Com o olhar voltado às expectativas sociais dos menos favorecidos, conseguiremos entender que não é a riqueza que diretamente irá violentar a pobreza, e sim o conhecimento, não aquele doutrinário ou proveniente de uma grade escolar em moldes ultrapassados, más o conhecimento funcional da sociedade, com perspectivas, planos e metas alcançáveis.

Destarte, negar àqueles que vivem na escuridão a “luz”, será então a violência praticada pelos iluminados, é nesse aspecto que se faz necessário que a parte mais esclarecida que é detentora desta luz (denominada de conhecimento), e formadora de opinião, se manifeste por aqueles que não detêm este poder, para que haja a construção de uma sociedade mais justa.

Todavia, o que se percebe,  é que se tem uma situação de violência ativa, onde há um alto nível de criminalidade, onde estabeleceu-se o paradigma que seus autores são vítimas da sociedade, e onde na maioria das vezes quando isto é dito, logo é rebatido por pessoas que ocupam uma posição social mais confortável e se isentam de tal responsabilidade, talvez por ausência de conhecimento ou de compreensão da existência da violência passiva, que não é criminalizada (salvo omissão praticada pelo poder público ou por aquele tem o dever de agir),  pois esta não lhe atinge.

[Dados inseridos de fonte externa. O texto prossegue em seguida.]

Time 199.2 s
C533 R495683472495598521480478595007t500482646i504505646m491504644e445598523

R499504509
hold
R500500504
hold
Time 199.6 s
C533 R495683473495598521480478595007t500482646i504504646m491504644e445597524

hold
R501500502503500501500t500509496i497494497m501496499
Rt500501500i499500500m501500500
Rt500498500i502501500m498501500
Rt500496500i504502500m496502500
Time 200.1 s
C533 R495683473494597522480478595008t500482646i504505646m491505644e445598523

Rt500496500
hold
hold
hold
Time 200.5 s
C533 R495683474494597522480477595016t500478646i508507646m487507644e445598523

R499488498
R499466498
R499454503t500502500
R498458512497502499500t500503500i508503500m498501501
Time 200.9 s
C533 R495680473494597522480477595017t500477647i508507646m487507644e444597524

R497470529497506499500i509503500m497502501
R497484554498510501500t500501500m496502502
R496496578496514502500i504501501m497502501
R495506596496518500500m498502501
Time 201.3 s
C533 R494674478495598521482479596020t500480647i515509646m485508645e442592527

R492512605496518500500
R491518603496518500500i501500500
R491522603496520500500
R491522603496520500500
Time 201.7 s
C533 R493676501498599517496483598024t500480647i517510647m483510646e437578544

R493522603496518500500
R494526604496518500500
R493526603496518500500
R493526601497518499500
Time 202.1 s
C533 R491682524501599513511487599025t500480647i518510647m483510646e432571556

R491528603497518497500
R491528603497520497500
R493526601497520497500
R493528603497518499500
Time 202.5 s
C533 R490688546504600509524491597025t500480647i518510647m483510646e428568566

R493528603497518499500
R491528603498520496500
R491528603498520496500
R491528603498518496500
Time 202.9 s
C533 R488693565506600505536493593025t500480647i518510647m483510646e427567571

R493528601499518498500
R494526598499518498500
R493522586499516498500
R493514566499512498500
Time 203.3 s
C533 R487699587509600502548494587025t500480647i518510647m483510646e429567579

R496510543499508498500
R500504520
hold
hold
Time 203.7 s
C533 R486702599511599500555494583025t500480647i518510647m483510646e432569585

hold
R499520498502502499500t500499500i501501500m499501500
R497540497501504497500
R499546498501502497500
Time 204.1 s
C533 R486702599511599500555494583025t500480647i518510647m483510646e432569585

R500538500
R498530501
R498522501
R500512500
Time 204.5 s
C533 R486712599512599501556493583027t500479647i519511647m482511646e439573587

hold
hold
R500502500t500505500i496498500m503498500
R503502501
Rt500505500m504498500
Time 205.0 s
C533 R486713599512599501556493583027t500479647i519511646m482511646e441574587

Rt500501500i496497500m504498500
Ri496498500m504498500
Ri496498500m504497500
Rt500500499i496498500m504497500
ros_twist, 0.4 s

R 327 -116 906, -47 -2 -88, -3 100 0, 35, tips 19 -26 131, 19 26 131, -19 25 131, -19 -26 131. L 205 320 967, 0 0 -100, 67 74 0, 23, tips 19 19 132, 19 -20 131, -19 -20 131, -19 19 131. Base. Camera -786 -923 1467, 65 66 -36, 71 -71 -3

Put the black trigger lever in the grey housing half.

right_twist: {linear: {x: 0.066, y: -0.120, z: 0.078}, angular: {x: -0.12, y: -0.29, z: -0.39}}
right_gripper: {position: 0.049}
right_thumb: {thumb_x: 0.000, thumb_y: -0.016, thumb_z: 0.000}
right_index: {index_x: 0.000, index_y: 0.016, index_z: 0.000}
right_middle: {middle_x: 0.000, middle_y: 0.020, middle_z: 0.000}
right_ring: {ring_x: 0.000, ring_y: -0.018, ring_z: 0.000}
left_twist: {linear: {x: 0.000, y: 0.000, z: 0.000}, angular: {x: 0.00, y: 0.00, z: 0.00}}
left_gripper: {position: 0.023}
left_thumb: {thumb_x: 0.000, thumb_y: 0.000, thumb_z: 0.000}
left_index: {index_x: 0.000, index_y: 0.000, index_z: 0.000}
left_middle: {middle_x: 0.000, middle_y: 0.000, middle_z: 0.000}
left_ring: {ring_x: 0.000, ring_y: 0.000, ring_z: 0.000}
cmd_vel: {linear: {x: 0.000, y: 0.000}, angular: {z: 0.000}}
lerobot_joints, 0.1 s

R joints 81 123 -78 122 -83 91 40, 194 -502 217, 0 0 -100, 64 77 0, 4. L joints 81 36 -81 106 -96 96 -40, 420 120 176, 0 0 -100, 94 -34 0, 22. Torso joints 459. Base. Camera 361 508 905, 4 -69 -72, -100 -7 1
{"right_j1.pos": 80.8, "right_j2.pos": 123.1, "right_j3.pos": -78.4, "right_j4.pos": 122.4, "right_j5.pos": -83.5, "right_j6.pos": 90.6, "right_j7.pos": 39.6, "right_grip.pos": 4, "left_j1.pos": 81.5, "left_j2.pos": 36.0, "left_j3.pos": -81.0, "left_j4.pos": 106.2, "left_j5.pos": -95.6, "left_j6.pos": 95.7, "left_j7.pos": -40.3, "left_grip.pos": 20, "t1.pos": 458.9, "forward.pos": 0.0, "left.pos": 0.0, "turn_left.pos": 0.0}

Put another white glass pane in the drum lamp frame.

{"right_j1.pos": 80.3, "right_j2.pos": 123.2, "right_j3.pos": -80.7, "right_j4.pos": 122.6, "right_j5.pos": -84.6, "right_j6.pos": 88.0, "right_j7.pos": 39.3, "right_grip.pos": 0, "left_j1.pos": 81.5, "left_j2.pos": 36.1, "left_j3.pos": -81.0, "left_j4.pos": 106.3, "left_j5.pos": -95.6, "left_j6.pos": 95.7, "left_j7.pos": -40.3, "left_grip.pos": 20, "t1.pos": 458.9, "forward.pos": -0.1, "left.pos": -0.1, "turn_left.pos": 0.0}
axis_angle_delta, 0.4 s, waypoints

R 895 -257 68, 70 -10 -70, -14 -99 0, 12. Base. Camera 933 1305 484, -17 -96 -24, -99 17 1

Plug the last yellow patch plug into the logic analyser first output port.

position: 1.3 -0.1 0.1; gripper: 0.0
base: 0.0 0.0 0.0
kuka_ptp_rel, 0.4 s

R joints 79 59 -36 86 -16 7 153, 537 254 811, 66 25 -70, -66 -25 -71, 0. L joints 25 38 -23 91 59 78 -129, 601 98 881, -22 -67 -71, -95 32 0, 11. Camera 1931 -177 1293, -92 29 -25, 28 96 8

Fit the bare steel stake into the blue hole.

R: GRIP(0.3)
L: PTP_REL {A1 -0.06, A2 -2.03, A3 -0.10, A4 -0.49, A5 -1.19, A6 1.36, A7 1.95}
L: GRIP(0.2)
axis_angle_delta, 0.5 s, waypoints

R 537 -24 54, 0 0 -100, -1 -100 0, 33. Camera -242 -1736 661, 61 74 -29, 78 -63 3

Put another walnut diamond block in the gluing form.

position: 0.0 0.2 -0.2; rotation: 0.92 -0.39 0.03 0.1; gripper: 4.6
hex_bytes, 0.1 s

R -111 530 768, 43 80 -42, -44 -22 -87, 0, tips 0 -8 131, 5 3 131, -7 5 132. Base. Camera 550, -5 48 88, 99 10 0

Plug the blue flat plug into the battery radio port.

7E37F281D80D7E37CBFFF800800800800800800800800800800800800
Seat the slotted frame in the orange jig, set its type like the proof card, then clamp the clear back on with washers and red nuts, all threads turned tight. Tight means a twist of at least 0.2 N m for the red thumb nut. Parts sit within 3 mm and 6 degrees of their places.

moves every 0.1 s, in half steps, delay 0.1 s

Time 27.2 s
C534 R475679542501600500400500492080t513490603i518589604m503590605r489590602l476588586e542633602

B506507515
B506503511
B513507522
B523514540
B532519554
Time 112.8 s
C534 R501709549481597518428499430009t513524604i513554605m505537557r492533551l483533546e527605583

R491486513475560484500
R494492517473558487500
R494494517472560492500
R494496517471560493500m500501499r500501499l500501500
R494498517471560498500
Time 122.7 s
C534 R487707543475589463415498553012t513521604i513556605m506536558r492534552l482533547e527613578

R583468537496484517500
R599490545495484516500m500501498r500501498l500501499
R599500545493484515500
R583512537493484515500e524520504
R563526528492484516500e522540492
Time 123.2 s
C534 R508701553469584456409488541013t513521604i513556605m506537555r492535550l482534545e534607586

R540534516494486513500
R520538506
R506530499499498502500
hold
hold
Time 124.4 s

Assim, a sociedade “iluminada”, ao se sentir indignada, por compreender apenas a “violência ativa”, lhes assiste a razão, pois à este tipo de violência, são as verdadeiras vítimas. Todavia, o posicionamento omisso da sociedade “iluminada”, ainda que não seja taxado de crime, não deixa de ser uma forma de violência praticada contra aqueles que vivem na escuridão, negando lhes o direito de inclusão social.

A solução do problema criminalidade, não pode ser atribuída tão somente à gestão pública. A parte da sociedade mais consciente, detentora do conhecimento e do poder de manifestação, não deve cruzar os braços e ficar esperando de seus gestores soluções milagrosas, mas sim, deve se conscientizar do seu poder-dever de se  manifestar a favor dos menos favorecidos, na busca dos direitos inclusivos destes, a fim de construir uma sociedade mais justa e solidária.

É importante ressaltar que, uma sociedade bem organizada e justa é benéfica a todos, e reclamar de um sistema, o qual não nos esforçamos a mudar, e ou esperarmos pela mudança da parte incapaz, ainda que essa incapacidade seja relativa, é no mínimo sermos irracionais e ou injustos. Assim, ainda que nos doa, somos vítimas da nossa própria omissão.